Weather explores the current global ecological crisis and its embodied impact through site-specific choreography and sonic experiences that will engage with the natural landscape and built environment of the University of Toronto Mississauga’s campus. Each solo vignette plays with the idea of instability, of teetering on the brink of disaster. Spectator peregrination through the campus is required.
Endangered Species examines the body as a container of historical processes at their tipping point. A de-stabilized structure of raw exposed nerve endings firing endlessly and out of order. A place where immense forces of history collapse into our present reality and manifest in the ecology of the body.
Water offers the body as a vessel of ancestral and landscape memory. The accumulation of our fluids, our orgasms, our births, our rituals, our tears. The pathways of the colonizers, the natural resources depleted by our capitalist economies. The potential for buoyancy and drowning. Shape shifting oceans and glaciers moving across our landscapes.
Shrinking Habitats explores encroachment and enclosure. The howl of a land/body urbanized, colonized, liquefying, drying and depleting. The scars of industry and the imbalanced relationships between our bodies, economies, and landscapes in a slow burn meltdown.
Wind offers a time lapse of the body as landscape through the continual process of erosion. The body becomes a divining weather vane, the trade winds of the colonial project, a future antennae transmitting and receiving signals through the air. The precarious balance of all of the converging forces of history and future possibilities existing in a simultaneous space of moving forward and back in time. The forces of accumulation and dissolution.
The weather becomes a flickering social prosody. As it abstracts into rhythm it becomes commodified, universal. It's real. It's mythic. It's wild. It's a vernacular. It's didactic. It's boredom. It's ceaseless. It's a delusional space.
This weather's the wild fantasy. It seizes us. Together our faces tilt upwards. […] If each forecast is a fiction I prefer to add to that fiction alternate delusions—a delusionary politics that describes current conditions as it poses futurities.
—Lisa Robertson, "The Weather: A Report on Sincerity"
The profound ecological changes currently underway have made it crucial to think with geological time scales and to link seemingly disparate events across the globe, namely colonialism, unregulated capitalism, and globalization. The weather emerges as a strange figure of a kind of metaphysical instability. It’s as if the market collapse and the dismantling of the fortress of the state as absolute shelter has amplified a sense of vulnerability to the elements to a point where the earth’s atmosphere responds in kind. Weather produces a kind of amplification of these details in a manner that indexes the variegated rhythms of non-human and human matter.
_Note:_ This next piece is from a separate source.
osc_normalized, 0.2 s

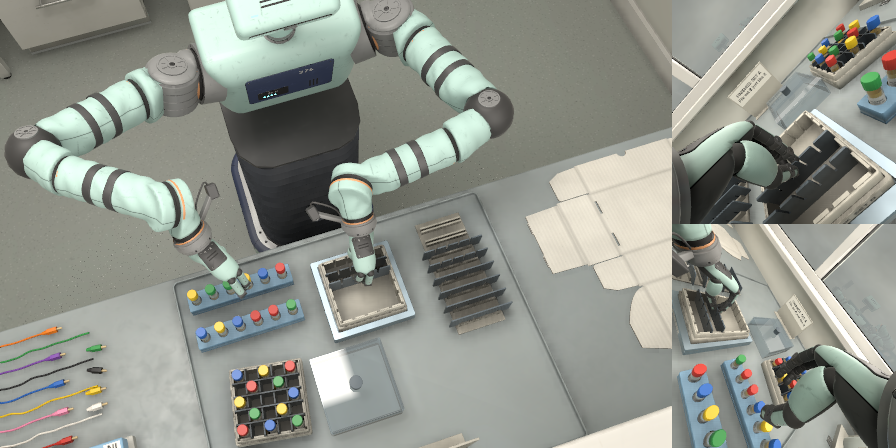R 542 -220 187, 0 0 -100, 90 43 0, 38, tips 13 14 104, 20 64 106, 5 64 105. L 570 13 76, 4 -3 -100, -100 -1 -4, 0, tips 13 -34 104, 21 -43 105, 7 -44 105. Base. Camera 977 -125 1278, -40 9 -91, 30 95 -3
Weather looks to the human body as a conductor for explicitly engaging with the physical, political, and chemical composition of the Earth. The performance presents issues that are often rendered as ‘dry science’ in a way that enables emotional responses and encourages us to re-envisage future and past relations between earthly volatility and bodily vulnerability. Weather makes visible the differential impacts—past, present, and future—that have come to shape the relationships among human and non-human actants, living in an era of extreme hydrocarbon extraction, extreme weather events, and extreme economic disparity. Each site-specific solo vignette plays on the idea of instability, of teetering on the brink of disaster.